APPENDIX B. FURTHER ELABORATION ON EXAMPLES 4 AND 5

B.1.

Example 4 (ADA for targeted oncology trials (cont.)). There is interest in whether ADAs bind to a region of the immunotherapeutic drug that affects its efficacy. In other words, there is interest in the mechanisms by which the immunotherapy exerts effects on the clinical outcome (say, all‐cause survival at a given time $t$ ) in the presence of ADAs. ¹ , ⁵ Hence, despite the fact that survival is a well‐defined outcome whether or not the intercurrent event (ADA production) occurs, a study of total treatment effects on survival will not provide information on the effect of treatment in the presence of ADAs.

Nevertheless, the story about mechanisms immediately motivates a study of a separable effect, similarly to Example 1 and the first question in Example 2. The authors also concretely suggest (physical) components of treatment ¹⁴ , ¹⁵ , ¹⁶ , ²⁸ , ³⁷ that exert different effects: Let $A$ indicate immunotherapy ( $A = 1$ ) or no treatment ( $A = 0$ ). The immunotherapy $(A = 1)$ can be decomposed into a component to which the antibody binds ( $A_{S} = 0$ , a particular part of the drug), and the remaining component to which it does not bind (say, $A_{Y} = 1$ , the remaining part of the drug). Then, the estimand in (10), conditional on $S^{a_{S} = 1} = S^{a = 1} = s$ (those who would have ADA production when treated), would quantify the effect of the component to which the antibody binds ( $A_{Y}$ ) on the clinical outcome ( $Y$ , say, survival after a time $t$ ) among those who would get ADA under treatment. Assuming that nobody can develop ADAs without receiving treatment (a monotonicity assumption) and full isolation, ¹⁵ the conditioning set defined by the separable effects will coincide with an estimand defined in the union of principal strata by Bornkamp et al. ¹ Yet, the motivation for choosing the principal stratum estimand is not clear unless a causal question is explicitly stated and translated to a formal estimand: the theory of separable effects is precisely created to help with this task, ¹⁵ , ²⁸ , ³⁷ and the reasoning about separable effects is precisely what justifies why the estimand defined in a union of principal stratum is of substantial interest. In other words, the separable effects reasoning is required to justify the use of the principal stratum estimand.

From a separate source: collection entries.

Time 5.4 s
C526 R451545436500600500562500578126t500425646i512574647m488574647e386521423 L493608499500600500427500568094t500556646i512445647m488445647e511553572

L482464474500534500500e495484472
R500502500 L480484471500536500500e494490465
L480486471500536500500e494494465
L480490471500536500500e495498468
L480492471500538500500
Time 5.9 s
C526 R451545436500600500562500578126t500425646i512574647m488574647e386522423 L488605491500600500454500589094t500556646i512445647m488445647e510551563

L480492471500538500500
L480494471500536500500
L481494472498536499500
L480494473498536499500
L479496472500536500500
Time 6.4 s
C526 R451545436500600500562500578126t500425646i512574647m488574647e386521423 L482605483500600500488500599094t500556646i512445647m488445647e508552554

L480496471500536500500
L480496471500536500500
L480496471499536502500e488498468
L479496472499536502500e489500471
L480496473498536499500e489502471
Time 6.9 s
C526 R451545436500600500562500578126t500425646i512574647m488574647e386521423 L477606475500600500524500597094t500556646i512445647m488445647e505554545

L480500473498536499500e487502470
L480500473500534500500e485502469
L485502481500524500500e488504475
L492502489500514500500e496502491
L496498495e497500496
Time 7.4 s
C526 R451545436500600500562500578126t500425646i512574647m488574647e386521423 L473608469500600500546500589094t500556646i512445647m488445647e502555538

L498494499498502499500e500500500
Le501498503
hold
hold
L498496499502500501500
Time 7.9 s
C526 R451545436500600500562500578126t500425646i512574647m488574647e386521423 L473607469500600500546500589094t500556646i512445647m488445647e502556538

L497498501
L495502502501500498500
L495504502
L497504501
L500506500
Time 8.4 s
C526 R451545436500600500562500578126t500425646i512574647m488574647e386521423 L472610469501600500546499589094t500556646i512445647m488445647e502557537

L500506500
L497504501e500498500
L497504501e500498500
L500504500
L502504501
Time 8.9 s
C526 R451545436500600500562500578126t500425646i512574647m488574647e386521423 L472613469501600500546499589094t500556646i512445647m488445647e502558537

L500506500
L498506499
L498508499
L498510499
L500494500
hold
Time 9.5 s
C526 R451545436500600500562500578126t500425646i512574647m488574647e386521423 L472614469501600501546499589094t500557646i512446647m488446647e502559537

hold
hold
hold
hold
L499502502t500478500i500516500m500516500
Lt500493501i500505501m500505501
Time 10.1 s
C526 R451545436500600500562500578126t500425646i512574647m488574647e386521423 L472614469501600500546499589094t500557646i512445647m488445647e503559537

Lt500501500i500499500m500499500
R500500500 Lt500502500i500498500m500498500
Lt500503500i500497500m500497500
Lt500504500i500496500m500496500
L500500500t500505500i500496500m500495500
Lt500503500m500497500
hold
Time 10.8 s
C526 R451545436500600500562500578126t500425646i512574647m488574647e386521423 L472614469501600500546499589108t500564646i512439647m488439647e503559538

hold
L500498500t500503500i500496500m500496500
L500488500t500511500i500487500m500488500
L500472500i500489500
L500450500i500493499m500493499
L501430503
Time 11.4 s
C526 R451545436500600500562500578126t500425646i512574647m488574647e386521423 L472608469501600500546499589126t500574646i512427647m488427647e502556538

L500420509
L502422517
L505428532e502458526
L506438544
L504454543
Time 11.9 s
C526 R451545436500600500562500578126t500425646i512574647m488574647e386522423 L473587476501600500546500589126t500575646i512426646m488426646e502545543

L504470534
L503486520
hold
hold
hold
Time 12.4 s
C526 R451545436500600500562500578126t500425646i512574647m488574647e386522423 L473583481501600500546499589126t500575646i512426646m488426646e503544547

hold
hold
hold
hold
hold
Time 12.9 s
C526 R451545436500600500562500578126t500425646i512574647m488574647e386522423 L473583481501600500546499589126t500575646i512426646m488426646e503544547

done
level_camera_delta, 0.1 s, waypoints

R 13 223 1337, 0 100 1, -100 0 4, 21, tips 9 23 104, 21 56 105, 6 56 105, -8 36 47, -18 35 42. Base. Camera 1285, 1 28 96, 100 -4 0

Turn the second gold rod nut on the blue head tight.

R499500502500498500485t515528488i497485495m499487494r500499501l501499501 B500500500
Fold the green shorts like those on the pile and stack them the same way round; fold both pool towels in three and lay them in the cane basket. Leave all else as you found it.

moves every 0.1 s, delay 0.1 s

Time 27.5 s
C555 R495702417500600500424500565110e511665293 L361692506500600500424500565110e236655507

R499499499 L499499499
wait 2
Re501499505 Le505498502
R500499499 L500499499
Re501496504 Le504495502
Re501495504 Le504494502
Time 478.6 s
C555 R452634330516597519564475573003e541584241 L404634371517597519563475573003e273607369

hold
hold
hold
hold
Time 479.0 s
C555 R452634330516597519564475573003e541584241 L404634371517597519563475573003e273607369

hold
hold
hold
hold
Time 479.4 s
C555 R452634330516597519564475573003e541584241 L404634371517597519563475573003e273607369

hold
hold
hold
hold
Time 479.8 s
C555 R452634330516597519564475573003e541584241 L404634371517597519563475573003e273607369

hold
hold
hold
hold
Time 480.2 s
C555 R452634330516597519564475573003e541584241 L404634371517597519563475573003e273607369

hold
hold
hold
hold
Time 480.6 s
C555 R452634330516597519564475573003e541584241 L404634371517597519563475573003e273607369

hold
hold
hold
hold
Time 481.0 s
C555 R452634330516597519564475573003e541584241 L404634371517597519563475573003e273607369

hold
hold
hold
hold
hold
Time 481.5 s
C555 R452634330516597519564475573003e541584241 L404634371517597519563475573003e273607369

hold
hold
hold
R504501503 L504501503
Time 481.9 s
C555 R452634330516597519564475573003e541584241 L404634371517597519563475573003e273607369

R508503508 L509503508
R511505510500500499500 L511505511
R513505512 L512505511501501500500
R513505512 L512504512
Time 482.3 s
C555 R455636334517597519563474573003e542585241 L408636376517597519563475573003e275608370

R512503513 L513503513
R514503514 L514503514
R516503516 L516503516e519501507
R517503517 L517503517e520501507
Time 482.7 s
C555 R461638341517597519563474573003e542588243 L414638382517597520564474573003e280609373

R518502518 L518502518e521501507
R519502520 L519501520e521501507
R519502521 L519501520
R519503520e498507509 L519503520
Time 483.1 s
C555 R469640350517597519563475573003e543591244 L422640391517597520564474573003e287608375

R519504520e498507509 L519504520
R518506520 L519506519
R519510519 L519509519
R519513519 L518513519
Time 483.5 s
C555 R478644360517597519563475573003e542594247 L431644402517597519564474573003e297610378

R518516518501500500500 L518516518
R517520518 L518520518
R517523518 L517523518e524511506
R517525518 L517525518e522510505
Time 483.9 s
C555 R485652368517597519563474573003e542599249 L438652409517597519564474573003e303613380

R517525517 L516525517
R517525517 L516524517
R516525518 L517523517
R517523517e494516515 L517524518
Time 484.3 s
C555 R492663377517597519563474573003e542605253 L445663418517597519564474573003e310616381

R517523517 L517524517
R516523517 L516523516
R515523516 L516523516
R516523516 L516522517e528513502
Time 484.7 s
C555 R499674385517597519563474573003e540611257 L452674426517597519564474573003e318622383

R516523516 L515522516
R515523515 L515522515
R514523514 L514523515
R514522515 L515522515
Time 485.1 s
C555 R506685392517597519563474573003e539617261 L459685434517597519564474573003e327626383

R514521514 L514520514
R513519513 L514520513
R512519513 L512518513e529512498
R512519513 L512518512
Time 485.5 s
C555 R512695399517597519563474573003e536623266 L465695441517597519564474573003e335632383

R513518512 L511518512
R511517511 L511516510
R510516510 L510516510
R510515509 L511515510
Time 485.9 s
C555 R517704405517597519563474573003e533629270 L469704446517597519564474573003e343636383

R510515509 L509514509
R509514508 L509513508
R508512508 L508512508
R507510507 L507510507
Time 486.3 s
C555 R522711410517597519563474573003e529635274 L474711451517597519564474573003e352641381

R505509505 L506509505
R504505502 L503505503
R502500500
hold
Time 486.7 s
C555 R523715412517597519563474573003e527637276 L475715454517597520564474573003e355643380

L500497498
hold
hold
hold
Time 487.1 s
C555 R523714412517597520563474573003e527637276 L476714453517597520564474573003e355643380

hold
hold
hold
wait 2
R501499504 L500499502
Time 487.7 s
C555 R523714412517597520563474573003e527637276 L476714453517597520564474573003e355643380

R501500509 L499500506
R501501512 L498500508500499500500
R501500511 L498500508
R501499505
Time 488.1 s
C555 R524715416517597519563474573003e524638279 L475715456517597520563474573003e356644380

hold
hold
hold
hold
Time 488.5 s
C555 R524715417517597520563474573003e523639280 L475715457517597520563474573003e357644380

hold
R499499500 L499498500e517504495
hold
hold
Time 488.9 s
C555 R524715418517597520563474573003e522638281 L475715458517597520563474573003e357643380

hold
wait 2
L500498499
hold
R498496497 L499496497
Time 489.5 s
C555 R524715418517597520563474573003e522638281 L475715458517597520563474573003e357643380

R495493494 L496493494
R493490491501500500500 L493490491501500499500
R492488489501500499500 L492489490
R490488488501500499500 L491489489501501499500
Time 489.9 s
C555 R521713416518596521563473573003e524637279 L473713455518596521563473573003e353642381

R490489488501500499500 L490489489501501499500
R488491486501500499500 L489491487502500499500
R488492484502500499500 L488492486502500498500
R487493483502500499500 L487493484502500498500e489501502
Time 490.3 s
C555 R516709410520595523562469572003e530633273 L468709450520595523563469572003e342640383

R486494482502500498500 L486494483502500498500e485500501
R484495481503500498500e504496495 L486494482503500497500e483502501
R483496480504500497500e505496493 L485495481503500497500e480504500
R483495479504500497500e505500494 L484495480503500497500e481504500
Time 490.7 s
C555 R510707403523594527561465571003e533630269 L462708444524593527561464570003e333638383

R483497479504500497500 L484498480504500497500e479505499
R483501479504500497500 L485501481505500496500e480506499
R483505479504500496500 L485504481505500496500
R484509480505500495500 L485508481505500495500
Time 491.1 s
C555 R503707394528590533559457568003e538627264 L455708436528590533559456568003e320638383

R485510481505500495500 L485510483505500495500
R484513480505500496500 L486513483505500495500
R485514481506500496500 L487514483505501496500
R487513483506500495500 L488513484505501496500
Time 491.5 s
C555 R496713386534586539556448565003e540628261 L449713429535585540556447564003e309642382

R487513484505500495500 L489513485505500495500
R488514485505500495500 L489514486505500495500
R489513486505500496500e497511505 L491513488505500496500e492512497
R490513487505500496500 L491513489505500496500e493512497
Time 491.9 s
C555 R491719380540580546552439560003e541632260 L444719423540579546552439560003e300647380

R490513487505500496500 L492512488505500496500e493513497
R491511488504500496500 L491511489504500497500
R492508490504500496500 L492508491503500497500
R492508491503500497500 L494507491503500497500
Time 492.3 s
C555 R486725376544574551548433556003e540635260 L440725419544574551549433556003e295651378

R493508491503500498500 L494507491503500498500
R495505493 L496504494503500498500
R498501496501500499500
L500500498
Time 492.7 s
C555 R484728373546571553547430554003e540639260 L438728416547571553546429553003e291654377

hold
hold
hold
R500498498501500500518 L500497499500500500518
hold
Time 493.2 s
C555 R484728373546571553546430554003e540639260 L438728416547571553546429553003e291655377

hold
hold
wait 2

Example 5. (Prostate cancer prevention (cont.)). The investigators expressed interest in “the effect of finasteride on the severity of prostate cancer among those men who would be diagnosed with prostate cancer regardless of their treatment assignment.” ¹ This sentence alludes to a principal stratum estimand, similar to the setting in Examples 1, 2, and 4. However, if the research question is whether finasteride does not just prevent mild cancers but also leads to more aggressive cancer via a separate mechanism, this calls for a different estimand. If finasteride exerted such harmful effects, drug developers could aim to modify finasteride (or construct an alternative treatment), such that these harmful effects were avoided while preserving the preventive effect. Again, this motivates a separable effect, corresponding to estimand (8): Let $A_{S} = 1$ be a new drug that exerts the same effects as finasteride on cancer prevention, and let $A_{Y} = 1$ be another (potentially harmful) substance that has the same effect as finasteride on everything else except cancer progression. The question of the decision maker seems to be whether a new drug, which exerts the effect of the component $A_{S} = 1$ , but does not exert any of the other effects of finasteride (that is, $A_{Y} = 0$ ), would be better than administering finasteride (now we can think of finasteride as equivalent to a drug containing the components $A_{Y} = 1, A_{S} = 1$ ).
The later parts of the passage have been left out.